For the purposes of this article, we must first define what is meant by a "large-scale, business-critical application." Simply stated, any application that implements a critical business process within an organization -- and as such, directly impacts that organization's bottom line -- is a business-critical application. Typical examples include the mortgage processing system at a mortgage lender, the claims verification system at an insurance company, or the inventory management system at a manufacturing plant. Effective, business-critical applications must also exhibit at least a
majority of the following features:

Scalability: The ability to easily and quickly accommodate an increase in services, whether the increased demand is due to a tenfold increase in users, a twenty-fold increase in user data, or a hundred-fold increase in distance from users.

Reliability: The application needs to be available 24x7, which requires fault-tolerant features such as sophisticated error-handling and recovery, automated restarting upon improper termination, as well as automated failover to replicas in the event of catastrophic failure.

Security: Since business-critical applications handle company-sensitive information, they need to be able to authenticate the identity of users, control user access
to particular operations, provide irrefutable evidence of their involvement in a transaction (non-repudiation), and prevent eavesdropping or tampering with any of the above.

Manageability: Like anything in life, you need to take good care of an application if you want it to perform optimally for as long as it is needed. This becomes much easier if the application is inherently manageable: i.e., it can be centrally configured and administered from a system management console, can provide usage and statistical information that can be used for auditing and performance tuning, and it can support versioning and revision control.

Before looking at how DCOM and Corba assist with the above requirements, it is important to understand each of these technologies. Since there are numerous books and Web sites that do a good job explaining both DCOM and Corba, this article will only summarize the key points of each architecture.

COM and Corba both provide a framework for creating and using components that can interface with each other -- as well as with other applications, libraries, system software and networks -- in a standard, well-defined manner. While Corba was designed from the ground up to support components that could exist anywhere on the network, the original implementation of COM ran on a single system. Distributed COM added the ability for COM components to interface across the network, using a remote procedure call (RPC) based on The Open Group's Distributed Computing Environment (DCE).
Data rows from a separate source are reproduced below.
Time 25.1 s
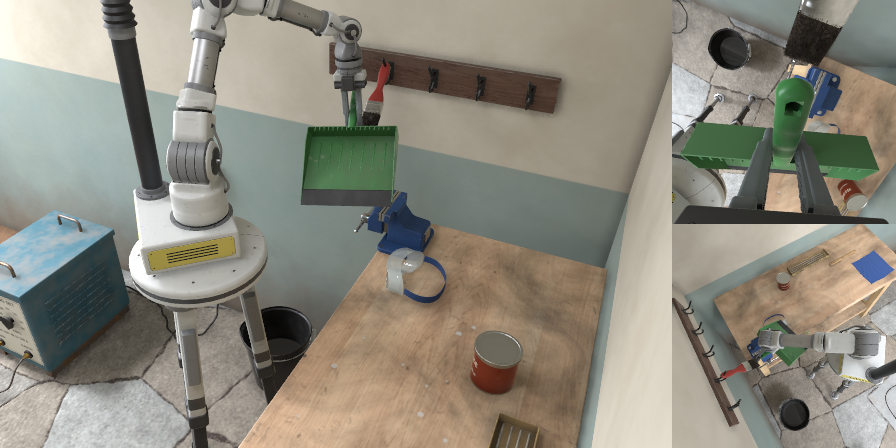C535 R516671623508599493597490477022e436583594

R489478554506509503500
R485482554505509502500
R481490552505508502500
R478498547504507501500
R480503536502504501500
Corba generally uses the Internet Inter-ORB Protocol (IIOP) for communication between components, although it is possible to use the DCE RPC for this purpose. An essential part of both frameworks is the "value-added" services -- naming, security, persistence and data access, events and transactions -- they provide to components. Finally, while DCOM is a Microsoft technology that exists as a single implementation, Corba was defined by a consortium of vendors called the Object Management Group, many of whom have their own implementations of Corba and its associated services.
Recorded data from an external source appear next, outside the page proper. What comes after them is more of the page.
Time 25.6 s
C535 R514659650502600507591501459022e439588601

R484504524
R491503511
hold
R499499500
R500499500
Support for business-critical applications

DCOM and its associated value-added services, including Microsoft Transaction Server (MTS), Microsoft Message Queue Server (MSMQ), Microsoft Cluster Server (MCS) and Microsoft Management Console (MMC), provide a set of products, libraries and SDKs for developing business-critical applications. The following section examines in detail how scalability, reliability, security and manageability are supported:

Scalability: Microsoft Transaction Server provides a set of DCOM interfaces and libraries that allow applications to easily scale as the number of users and user data increase. MTS provides automated thread management, which allows individual components to spawn multiple threads to handle increased demand without requiring developers to write tedious thread code. It also offers resource pooling and database connection multiplexing to more efficiently distribute user and data load across multiple replicated application components. This load balancing is limited to a single machine.

DCOM, however, does not provide a centralized naming service. This essential component of a scalable architecture lets users locate a particular application or component no matter where it resides in the enterprise. This allows the application to handle an increasing number of geographically dispersed users.

With NT 5.0, currently in beta, DCOM will gain the Active Directory Service Interface (ADSI), which allows components to seamlessly use a variety of existing naming services such as NetWare Directory Service (NDS), Lightweight Directory Access Protocol (LDAP) or even the Windows registry.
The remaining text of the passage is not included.